Despite the misgivings, the Trump years have been rewarding for investors. The MSCI China Index, which tracks 700-odd Chinese stocks traded at home and abroad, returned 98 per cent in US dollar terms during his first presidency. The Hang Seng Index gained 31 per cent, while the CSI 300 gauge surged 74 per cent.
Xavier Musca, CEO of Credit Agricole CIB, said the French lender will not pull back from China markets if there is another trade war. As the second most important economy, China will continue to grow and open to outside investors, he added.
UK lenders HSBC and Standard Chartered are realigning their resources to focus more on affluent individual customers and the wealth-management business. Deutsche Bank, Germany’s market leader, stands to gain from the increasing number of wealthy clients in the city, Asia-Pacific CEO Alexander von Muhlen said.
“The most important underlying demographic supporting our view of the opportunity is that people are becoming wealthier – wealthier in Asia, and wealthier in China,” Winters said. Deutsche Bank is getting strong fund inflows and performance from its clients, von Muhlen added.
HKMA chief executive Eddie Yue Wai-man said Hong Kong is steadfast in its “superconnector” role as the premier gateway for investors looking to enter the mainland Chinese market and vice versa, adding that enhancements to the Connect schemes are in the pipeline.

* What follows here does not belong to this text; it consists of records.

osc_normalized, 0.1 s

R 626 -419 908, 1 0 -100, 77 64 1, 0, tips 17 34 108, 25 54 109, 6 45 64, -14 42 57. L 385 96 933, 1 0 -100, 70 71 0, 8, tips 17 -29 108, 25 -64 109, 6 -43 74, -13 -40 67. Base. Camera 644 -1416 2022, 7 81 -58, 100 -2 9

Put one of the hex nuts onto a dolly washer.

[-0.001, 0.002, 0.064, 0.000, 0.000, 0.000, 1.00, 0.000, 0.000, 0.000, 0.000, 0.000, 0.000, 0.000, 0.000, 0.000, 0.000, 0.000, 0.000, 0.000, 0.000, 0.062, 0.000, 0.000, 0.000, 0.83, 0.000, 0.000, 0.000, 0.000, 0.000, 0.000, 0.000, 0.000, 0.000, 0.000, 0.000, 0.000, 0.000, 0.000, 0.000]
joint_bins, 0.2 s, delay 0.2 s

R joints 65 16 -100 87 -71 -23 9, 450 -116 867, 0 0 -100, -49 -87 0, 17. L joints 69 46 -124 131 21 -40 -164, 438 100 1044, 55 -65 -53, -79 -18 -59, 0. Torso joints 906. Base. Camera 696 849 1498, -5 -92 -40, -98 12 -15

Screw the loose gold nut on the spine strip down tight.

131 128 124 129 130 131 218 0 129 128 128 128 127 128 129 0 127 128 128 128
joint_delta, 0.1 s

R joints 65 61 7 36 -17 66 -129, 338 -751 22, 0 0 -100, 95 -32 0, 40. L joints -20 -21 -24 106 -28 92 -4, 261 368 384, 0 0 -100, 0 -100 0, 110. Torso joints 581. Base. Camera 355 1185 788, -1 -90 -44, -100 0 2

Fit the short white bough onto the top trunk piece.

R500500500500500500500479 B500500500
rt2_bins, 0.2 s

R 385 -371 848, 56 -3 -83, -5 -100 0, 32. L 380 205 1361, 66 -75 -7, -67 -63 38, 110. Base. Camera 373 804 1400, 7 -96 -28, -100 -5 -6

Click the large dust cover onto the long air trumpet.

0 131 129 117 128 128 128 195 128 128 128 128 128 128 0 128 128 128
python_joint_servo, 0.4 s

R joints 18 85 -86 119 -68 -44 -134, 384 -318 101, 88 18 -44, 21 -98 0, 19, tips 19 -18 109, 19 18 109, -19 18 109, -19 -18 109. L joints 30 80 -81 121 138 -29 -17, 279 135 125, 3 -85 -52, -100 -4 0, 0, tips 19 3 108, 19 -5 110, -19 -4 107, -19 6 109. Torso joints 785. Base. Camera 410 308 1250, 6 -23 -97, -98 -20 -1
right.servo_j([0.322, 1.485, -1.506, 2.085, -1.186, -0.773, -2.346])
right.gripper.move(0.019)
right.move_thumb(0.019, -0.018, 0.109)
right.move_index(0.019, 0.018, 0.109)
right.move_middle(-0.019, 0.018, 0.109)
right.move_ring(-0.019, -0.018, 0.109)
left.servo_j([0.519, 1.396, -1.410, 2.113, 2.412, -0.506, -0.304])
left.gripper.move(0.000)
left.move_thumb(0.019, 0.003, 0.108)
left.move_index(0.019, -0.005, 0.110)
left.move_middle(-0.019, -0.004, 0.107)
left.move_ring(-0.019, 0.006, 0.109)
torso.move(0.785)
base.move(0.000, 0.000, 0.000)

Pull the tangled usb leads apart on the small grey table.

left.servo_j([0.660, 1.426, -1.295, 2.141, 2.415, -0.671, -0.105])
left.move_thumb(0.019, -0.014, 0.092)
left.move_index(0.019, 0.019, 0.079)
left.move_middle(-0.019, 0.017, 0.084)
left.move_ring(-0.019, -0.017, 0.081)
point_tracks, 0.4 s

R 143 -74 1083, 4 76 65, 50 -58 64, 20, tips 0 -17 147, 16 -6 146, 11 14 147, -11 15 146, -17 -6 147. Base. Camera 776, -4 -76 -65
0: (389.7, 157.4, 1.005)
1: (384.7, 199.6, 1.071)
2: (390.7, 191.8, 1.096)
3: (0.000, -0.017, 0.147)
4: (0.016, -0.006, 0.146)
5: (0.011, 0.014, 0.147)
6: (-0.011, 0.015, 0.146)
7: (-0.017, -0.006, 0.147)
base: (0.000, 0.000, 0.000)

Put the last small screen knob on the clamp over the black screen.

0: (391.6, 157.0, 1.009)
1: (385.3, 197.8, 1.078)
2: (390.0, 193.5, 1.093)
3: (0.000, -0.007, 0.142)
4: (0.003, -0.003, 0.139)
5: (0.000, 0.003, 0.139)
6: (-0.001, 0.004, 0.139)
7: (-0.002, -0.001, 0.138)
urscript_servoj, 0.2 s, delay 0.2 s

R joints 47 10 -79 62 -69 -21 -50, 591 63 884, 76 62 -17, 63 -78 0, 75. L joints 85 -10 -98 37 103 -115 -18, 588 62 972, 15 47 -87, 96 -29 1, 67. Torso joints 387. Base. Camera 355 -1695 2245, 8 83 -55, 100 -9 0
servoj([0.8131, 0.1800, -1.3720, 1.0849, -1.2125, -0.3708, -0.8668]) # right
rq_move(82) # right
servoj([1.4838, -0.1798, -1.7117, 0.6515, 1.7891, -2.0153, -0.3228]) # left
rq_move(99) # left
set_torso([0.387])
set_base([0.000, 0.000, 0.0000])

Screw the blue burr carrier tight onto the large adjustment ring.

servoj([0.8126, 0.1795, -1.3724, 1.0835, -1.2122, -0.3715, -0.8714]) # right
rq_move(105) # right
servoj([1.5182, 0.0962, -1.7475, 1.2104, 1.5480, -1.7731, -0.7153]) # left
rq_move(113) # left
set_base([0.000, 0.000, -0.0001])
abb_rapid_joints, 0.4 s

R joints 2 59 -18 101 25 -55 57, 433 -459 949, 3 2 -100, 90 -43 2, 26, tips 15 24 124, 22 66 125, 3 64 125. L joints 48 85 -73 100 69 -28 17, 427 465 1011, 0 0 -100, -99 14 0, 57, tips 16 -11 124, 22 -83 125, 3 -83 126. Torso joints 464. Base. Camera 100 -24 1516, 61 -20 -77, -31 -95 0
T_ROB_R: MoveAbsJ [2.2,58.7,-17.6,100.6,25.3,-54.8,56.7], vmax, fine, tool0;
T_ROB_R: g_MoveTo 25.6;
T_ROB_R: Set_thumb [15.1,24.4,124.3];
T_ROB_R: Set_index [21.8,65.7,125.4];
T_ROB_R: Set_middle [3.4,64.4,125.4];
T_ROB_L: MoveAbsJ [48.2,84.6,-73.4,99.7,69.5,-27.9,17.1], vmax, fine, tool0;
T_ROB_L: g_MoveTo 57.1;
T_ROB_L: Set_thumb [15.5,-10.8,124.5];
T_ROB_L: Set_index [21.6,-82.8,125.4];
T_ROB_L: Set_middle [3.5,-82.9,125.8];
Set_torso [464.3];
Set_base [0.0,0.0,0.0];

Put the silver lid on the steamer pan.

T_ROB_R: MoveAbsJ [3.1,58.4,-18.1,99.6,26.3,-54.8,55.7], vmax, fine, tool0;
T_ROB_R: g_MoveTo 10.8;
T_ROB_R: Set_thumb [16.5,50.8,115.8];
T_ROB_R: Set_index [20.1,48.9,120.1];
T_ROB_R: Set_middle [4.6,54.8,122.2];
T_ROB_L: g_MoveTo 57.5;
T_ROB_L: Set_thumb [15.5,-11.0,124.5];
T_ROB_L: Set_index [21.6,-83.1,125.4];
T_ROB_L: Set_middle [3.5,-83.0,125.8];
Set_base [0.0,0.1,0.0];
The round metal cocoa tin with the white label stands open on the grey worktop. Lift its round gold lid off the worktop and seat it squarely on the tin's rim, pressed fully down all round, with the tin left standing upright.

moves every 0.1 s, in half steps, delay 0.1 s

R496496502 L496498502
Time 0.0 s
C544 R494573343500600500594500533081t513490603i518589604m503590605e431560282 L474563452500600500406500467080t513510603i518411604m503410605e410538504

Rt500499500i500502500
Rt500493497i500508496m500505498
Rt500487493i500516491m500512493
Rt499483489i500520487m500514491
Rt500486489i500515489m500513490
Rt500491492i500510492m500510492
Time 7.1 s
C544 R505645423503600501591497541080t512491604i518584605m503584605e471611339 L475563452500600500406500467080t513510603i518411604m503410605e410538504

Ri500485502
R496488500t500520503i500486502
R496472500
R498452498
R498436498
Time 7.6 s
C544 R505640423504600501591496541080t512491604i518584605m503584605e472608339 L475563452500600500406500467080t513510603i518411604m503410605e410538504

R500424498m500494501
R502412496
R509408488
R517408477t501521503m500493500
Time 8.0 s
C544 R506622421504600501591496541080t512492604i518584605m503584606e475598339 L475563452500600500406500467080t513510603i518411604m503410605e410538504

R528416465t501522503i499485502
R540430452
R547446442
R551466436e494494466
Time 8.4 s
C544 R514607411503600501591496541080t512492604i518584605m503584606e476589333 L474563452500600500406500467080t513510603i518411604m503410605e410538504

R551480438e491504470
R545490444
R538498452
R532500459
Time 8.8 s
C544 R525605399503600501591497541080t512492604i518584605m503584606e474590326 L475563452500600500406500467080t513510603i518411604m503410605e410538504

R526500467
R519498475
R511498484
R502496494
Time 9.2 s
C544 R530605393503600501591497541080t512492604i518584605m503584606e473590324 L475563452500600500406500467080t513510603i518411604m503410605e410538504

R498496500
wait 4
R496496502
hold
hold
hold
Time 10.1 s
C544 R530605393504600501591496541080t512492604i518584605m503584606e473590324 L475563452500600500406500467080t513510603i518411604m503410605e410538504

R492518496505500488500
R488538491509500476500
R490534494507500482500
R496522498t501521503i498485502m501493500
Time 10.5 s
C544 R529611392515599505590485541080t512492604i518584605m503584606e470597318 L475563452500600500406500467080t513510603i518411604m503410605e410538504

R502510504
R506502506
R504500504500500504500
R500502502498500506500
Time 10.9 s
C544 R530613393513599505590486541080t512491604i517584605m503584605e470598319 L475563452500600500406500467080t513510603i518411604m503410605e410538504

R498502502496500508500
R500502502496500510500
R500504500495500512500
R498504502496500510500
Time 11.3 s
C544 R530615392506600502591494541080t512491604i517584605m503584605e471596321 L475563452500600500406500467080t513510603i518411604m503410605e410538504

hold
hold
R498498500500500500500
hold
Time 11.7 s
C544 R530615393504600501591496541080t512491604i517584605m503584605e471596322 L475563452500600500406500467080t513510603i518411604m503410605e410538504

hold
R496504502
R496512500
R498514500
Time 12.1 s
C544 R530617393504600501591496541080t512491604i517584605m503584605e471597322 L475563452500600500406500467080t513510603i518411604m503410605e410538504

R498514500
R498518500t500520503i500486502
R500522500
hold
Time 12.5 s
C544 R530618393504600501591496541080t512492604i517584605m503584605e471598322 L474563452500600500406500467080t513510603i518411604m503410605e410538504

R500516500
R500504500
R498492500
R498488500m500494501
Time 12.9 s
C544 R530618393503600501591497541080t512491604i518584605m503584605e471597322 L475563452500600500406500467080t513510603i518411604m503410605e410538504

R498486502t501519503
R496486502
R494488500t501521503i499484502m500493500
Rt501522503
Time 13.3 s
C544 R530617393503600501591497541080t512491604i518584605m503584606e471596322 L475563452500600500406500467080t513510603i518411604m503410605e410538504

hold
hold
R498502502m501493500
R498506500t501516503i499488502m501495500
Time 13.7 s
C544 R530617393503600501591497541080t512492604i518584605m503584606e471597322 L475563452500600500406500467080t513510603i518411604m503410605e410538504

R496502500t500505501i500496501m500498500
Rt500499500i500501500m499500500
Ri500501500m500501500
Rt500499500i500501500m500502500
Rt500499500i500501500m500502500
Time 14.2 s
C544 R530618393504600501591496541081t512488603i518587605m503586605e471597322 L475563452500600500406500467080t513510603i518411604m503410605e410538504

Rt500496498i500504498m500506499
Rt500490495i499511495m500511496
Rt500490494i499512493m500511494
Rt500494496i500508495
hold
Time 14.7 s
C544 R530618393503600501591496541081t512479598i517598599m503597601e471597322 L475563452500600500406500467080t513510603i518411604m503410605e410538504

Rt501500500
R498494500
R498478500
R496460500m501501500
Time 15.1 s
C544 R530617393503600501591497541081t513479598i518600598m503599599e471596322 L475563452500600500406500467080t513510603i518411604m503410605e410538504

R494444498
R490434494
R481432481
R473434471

“Clearly, there’s an enhanced intention of expanding the bond [and] equity connects, and very strong intention from the Chinese regulators to support Hong Kong,” said Sebastian Paredes, CEO of DBS Group’s banking unit in the city. “All that, combined with the very strong stimulus packages that we have seen of late to energise the economy, made us feel very positive about next year.”